[MUD-Dev] The grass is always greener in the other field
Fri Dec 17 09:39:15 New Zealand Daylight Time 1999
On Fri, 17 Dec 1999 10:23:03 -0600, Greg Miller wrote:
))J C Lawrence wrote:
))> Locked doors on houses were fine with percentage chances at picking
))> the lock -- until someone noticed that even a 0.0001% chance
))> requaled a ~100% given a pick-lock macro playing endlessly.
))This is one reason I dislike random numbers. Ideally, I prefer a system
))that would, at most, *appear* mostly random due to the number of factors
))involved in calculating success. Of course, it's not always easy to come
))up with reasonable formulae that make things variable enough.
Seems this has already been resolved logically, if not in implementation,
by the expedient of calculating success based on a particular state of
the situation (lock and person). Meaning, you get one try to use your
skill in a particular situation until something significant changes either in
the lock (damage to the lock, update to the locking mechanism, etc)
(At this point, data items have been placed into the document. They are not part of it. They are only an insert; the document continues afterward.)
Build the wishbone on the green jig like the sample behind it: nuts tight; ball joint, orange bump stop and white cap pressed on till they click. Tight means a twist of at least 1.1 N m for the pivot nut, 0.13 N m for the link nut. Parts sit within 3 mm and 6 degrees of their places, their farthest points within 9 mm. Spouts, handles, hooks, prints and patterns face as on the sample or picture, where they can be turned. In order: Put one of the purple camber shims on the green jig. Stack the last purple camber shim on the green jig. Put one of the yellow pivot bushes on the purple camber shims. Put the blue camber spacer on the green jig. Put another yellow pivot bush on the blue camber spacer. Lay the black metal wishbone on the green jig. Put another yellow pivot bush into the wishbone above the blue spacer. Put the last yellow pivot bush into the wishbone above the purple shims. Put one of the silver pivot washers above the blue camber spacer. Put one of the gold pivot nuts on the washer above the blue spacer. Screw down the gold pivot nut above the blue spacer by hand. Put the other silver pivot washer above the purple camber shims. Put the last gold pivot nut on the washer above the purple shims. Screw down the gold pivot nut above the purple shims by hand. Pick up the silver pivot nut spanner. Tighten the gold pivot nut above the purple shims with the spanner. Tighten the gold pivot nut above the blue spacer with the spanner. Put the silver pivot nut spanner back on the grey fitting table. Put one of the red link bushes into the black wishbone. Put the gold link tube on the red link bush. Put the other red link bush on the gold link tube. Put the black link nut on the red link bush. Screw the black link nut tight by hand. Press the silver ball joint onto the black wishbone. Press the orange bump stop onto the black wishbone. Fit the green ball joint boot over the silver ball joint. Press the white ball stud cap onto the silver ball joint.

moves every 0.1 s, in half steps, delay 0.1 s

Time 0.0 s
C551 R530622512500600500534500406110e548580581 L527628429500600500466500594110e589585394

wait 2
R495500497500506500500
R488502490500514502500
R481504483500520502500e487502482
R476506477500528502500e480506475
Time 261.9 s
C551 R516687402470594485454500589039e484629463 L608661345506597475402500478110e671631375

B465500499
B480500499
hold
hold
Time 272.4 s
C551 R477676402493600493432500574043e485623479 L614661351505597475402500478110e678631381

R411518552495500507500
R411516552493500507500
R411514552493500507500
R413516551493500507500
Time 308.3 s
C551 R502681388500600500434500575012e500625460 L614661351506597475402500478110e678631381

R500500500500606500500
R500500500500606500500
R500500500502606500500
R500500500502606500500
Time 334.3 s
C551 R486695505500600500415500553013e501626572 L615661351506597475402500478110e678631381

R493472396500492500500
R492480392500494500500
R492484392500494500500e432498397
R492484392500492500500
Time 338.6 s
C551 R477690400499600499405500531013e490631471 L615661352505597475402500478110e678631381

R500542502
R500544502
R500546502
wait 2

or the lockpicker (substantial increase in skill, new tool, access to
blueprints from the company that makes the locks, etc). The player
doesn't KNOW this though, and so could be trying over and over
and over without the slightest chance of ever succeeding.
It's like the old security evasion system in VAX/VMS -- when
somebody tried to break in (presumably by guessing passwords),
they were "evaded" after a given number of tries, usually three.
Evasion meant that the system kept showing them prompts for
username and password, but would _always_ reject their login
attempts from that point out, even if the username/password
combination was correct. Various methods were available to
the system manager to turn off evasion, or to reset the evasion
state on lines now considered secure. I always thought it was
a much nicer system than many we see today. And of course
it has applications to the mudding/ORPGing world.